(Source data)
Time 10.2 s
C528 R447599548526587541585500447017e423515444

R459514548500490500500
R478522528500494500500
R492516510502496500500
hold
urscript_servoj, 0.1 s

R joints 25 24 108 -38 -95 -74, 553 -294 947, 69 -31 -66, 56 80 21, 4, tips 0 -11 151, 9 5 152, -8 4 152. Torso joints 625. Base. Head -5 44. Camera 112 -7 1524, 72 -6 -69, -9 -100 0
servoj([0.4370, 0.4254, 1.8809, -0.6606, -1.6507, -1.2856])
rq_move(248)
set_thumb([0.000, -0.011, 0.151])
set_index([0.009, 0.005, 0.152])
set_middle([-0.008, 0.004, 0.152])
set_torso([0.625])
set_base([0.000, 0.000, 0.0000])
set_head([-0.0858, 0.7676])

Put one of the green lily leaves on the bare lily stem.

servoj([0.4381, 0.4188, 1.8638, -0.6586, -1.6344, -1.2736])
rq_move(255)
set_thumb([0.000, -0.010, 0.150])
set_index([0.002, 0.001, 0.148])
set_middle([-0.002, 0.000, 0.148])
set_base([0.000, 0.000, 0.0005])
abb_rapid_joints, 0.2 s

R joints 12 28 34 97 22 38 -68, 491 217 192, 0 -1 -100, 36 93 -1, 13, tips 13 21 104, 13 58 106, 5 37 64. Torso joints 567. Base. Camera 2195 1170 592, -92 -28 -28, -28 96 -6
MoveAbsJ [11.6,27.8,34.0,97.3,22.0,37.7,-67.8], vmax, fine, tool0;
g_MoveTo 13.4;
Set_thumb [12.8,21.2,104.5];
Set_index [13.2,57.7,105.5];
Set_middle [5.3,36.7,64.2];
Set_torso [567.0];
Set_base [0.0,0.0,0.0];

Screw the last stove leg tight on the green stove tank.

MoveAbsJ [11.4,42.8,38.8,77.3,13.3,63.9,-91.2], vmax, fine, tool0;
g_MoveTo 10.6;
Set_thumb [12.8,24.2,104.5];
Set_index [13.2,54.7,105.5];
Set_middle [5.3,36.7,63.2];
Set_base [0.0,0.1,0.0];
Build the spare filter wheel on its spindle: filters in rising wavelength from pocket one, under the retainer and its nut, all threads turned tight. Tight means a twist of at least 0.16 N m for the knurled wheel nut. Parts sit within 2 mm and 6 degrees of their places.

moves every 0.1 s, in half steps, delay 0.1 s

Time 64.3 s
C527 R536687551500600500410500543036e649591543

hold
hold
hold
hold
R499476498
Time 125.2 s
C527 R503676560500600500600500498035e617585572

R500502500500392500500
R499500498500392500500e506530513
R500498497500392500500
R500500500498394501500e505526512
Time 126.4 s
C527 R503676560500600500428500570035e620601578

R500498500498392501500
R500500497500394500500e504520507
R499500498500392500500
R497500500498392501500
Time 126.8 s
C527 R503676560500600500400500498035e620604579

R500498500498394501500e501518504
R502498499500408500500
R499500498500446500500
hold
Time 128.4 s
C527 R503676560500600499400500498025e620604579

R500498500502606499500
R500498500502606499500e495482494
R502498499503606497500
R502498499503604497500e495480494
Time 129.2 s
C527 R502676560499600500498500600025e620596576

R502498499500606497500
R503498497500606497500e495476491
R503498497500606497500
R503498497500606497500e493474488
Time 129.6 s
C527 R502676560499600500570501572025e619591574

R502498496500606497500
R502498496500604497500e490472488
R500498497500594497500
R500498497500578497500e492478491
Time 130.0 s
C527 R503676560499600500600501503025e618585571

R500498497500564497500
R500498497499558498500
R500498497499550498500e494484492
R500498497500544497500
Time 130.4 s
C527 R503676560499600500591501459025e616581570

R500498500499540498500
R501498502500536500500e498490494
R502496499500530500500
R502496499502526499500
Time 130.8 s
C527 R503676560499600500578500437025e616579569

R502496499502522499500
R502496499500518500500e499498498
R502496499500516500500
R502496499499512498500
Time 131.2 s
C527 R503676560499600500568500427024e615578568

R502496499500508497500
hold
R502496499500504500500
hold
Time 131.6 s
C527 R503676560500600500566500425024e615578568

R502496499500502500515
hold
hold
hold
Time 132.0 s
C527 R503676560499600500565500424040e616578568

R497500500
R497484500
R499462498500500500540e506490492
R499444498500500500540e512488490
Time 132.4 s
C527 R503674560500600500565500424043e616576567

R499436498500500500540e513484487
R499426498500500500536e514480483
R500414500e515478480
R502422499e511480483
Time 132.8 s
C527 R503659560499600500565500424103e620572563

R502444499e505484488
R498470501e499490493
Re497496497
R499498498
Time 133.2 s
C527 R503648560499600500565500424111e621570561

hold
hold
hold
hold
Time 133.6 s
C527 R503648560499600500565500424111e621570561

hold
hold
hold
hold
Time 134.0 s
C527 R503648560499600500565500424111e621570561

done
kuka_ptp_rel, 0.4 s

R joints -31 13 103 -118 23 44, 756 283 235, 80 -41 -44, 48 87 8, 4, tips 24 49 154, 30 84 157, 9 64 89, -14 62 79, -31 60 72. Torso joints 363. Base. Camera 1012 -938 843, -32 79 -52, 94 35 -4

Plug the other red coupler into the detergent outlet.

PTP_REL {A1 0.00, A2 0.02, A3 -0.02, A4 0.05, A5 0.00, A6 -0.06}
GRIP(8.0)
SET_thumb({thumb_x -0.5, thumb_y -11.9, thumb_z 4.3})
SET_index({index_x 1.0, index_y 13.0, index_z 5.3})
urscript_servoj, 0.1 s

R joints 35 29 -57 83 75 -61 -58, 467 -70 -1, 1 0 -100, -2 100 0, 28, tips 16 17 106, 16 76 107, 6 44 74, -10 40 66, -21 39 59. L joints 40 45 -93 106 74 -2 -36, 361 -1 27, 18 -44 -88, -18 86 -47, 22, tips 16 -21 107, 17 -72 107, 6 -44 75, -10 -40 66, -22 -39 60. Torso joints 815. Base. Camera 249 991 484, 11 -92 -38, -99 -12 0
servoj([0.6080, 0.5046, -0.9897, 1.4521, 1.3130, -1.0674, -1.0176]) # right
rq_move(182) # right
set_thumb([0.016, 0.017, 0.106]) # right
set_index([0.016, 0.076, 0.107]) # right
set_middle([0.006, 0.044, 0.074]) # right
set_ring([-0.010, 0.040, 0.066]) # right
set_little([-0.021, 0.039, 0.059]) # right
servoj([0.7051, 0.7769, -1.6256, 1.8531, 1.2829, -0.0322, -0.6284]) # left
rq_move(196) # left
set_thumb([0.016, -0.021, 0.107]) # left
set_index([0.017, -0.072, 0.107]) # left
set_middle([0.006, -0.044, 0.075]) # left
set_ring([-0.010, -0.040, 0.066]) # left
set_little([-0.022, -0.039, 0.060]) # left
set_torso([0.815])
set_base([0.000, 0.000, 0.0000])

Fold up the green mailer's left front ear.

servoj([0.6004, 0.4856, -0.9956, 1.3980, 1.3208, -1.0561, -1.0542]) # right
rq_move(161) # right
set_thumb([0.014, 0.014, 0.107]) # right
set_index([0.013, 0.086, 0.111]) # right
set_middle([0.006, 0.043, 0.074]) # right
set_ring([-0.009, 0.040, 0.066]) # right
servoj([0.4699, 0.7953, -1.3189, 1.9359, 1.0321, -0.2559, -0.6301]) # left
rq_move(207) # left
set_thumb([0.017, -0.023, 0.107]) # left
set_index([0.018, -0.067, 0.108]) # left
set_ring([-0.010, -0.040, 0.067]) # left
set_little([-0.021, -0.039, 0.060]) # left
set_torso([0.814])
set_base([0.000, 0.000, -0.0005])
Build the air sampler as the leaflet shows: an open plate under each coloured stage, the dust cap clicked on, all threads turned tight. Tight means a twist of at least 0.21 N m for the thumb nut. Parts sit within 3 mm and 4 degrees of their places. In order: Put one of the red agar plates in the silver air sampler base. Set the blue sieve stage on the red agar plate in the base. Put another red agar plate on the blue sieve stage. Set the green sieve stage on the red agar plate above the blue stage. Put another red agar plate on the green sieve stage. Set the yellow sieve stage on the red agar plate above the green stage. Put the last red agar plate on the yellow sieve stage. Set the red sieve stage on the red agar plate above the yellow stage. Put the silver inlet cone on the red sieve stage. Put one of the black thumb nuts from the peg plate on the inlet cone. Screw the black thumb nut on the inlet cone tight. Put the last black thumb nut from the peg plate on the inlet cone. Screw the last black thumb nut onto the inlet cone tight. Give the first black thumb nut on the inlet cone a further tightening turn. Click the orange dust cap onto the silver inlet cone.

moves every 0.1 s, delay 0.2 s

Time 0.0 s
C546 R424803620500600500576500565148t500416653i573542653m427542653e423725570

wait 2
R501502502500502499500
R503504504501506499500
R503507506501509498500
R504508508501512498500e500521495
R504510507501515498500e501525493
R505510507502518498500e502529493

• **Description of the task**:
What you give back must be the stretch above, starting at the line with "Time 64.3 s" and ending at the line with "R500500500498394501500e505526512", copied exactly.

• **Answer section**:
Time 64.3 s
C527 R536687551500600500410500543036e649591543

hold
hold
hold
hold
R499476498
Time 125.2 s
C527 R503676560500600500600500498035e617585572

R500502500500392500500
R499500498500392500500e506530513
R500498497500392500500
R500500500498394501500e505526512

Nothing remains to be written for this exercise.